The campus police officer, now waist deep in the water, turns and crashes into the EMT.
“It’s like the incompetence Olympics,” Tai murmurs.
Another officer, a short Tony Soprano look-alike, nods dismissively to Jenny like she’s a servant. “Get this guy out of here,” he says.
Jenny looks a little miffed, but she waves to her partner, who reluctantly takes the EMT by the arm. They escort him up the bank, shooting daggers at the townie cops.
The woman officer, the one who called off the rescue mission, looks at us suddenly. She has a sharp chin, beady eyes, and over-plucked eyebrows that make her look sort of like a half-drawn Intro-to-Art exercise. “You’re the girls who found the body.”
She doesn’t wait for a response. She leads us over to the water’s edge as more officers arrive to rope off the area. Brie and I exchange questioning glances and I try to catch Jenny’s eye, but she’s busy securing the scene. Students are beginning to filter out of the dorms. Even housemothers—the adults in charge of each dorm—have drifted out and to the edges of the newly erected safety barriers and lines of police tape. The tall cop flashes a tight-lipped smile. “I’m Detective Bernadette Morgan. Which one of you girls made that phone call?”
Maddy raises her hand.
Detective Morgan whips a cell phone out of her pocket and shows the video screen to us. “I’ve got a terrible memory, girls, do you mind if I record this?”

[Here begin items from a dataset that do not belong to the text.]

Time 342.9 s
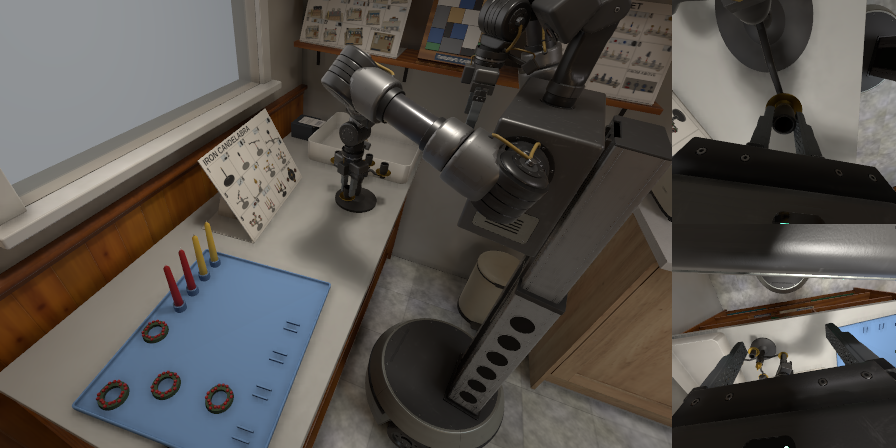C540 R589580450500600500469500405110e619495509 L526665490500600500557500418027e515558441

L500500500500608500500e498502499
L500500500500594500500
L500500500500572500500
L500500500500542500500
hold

“Sure,” Maddy says, then darts her eyes to me with an apologetic expression. Detective Morgan seems to note this with interest and flashes me a crooked smile before turning back to Maddy. “You don’t need your friend’s permission.”

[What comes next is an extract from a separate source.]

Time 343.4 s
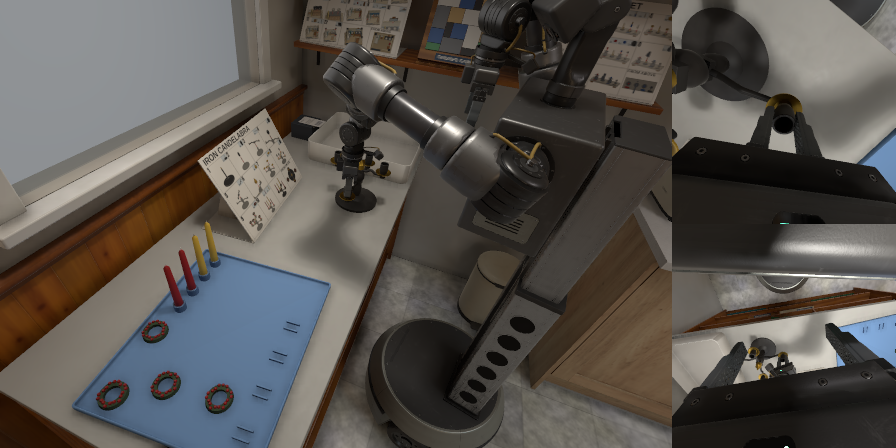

Tai glances down at the cell phone. “Oh my God, is that an iPhone 4? I didn’t know they still made those. Or that it was legal
to record minors making statements on them.”
The detective’s smile brightens. “Witness statements. Do I have your permission, or shall we go to the station and call your parents in?”

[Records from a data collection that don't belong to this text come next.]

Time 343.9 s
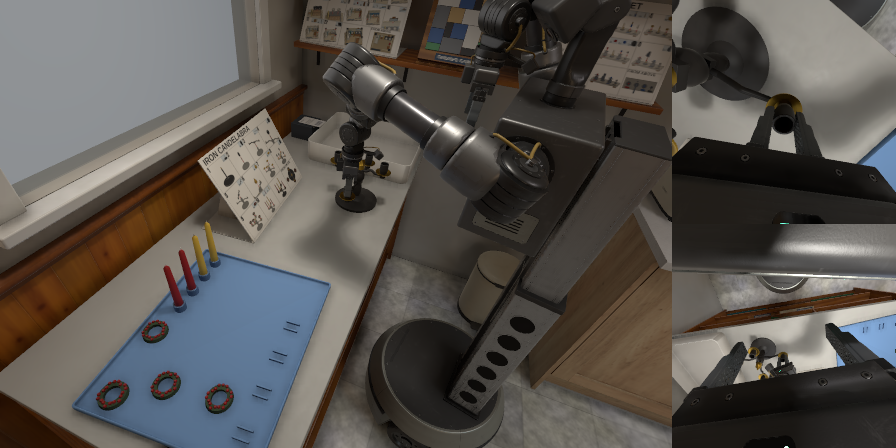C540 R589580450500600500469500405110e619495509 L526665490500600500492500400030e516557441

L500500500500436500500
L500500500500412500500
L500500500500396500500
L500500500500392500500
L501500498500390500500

“Go for it,” Tai says, hugging herself and shivering.
The others nod, but I hesitate for just a nanosecond. Jenny is one thing, but I don’t have much faith in cops otherwise. I spent half of eighth grade talking to various police officers and it was a hellish experience. On the other hand, I would go to extraordinary lengths to avoid involving my parents.
“Fine,” I say.
Detective Morgan laughs. The sound is nasal and abrasive. “Are you sure?”
The cold is beginning to wear on me and I can’t help impatience and annoyance from saturating my voice. “Yeah. Go ahead, Maddy.”
But Bernadette’s not finished with me. She points to Maddy’s soaked, balled-up cape in my hands. “Did you remove that from the water?”
“Yes. But it wasn’t there when we got here.”
“How did it get there?”
I feel my face growing warm despite the cold of the night. “I threw it in.”
The detective sucks her cheek into her mouth and nods. “As one does. I’ll need to take it.”
Shit. This is how it starts. Little things like that. I extend the cape to her, but she calls over her shoulder and a short man wearing blue nitrite gloves appears and places it in a plastic bag.
She turns back to Maddy. “From the beginning.”
“We came out here to go swimming. Brie ran ahead. I heard her scream and—”
“Who’s Brie?” Detective Morgan points the cell phone camera at us one by one. Brie raises her hand.
“—and we found a body floating in the water next to her. Then Kay told me to call Dr. Klein before the police,” Maddy finishes.
“No I didn’t.” My voice comes out hard and shivery. “Brie did.”
Detective Morgan turns to me and runs the camera over me slowly from head to foot, scanning carefully over my scratched-up skin. “You’re Kay,” she says, with an odd smile.